А Дема еще долго стоял не в силах вздохнуть полной грудью. Что-то внутри него кричало, что за пару секунд Рогнеда чудесным образом узнала все. И с того момента чувство тревоги больше не покидало его.
Поздно вечером, мучаясь от бессонницы, он вскочил на ноги и выудил из-под кровати старенький ноутбук. Техника как назло не хотела включаться, а когда ее удалось реанимировать, система охлаждения зажужжала так, что Дема рисковал перебудить весь дом. Вишенкой на торте стал фирменный звук запуска операционной системы. И если бабушка продолжала спать, то Валя бесцеремонно просунула нос в его комнату и зависла в дверном проеме с видом крайне осуждающим.

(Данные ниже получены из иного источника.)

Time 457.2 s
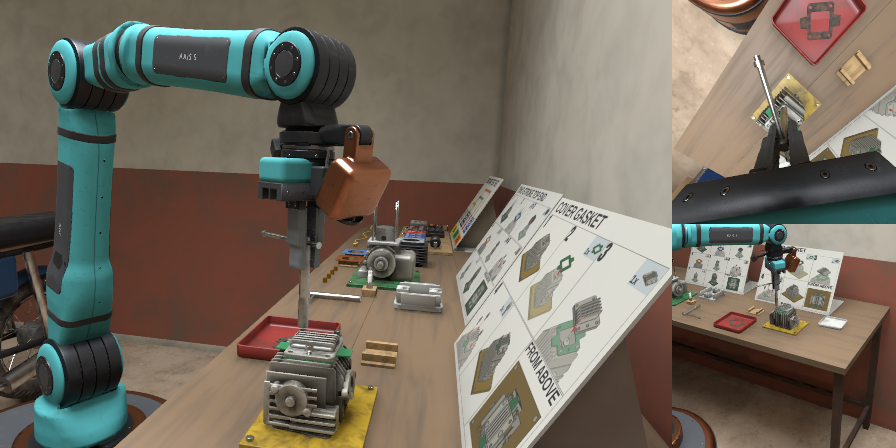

— Бабуля не упоминала, какая у этой долбаной Рогнеды фамилия? — не обращая внимание на недовольное сопение сестры, спросил он.
— Горина, вроде, — сладко зевнув, ответила Валюня и все-таки прошла в комнату и уселась с Демой рядом. — А что, понравилась? Сталкерить собираешься?
— Наоборот. Хочу хоть узнать, кто она такая.
— И как? — Дема как раз пролистывал списки одной из популярных соцсетей.
— Нихрена.
— Да ты просто в поисковике вбей, вдруг где всплывет.
Последовав совету сестры, Дема первым делом наткнулся на официальный сайт имени Рогнеды Гориной. Открыв его, он ужаснулся от осознания того, что это был сайт той самой Рогнеды — дипломированного психолога, помогающего людям бороться с горем утраты.
— Да нет, бред какой-то, — простонал он от негодования.
— Чего такого? — Валя повернула монитор к себе и пролистала страницу.
— Она такой же психолог, как я балерина.
— Ты как бабушка, — усмехнулась младшенькая. — Чего у вас такого произойти успело… гляди, у нее тут на прием записаться можно. Ничего себе расценки!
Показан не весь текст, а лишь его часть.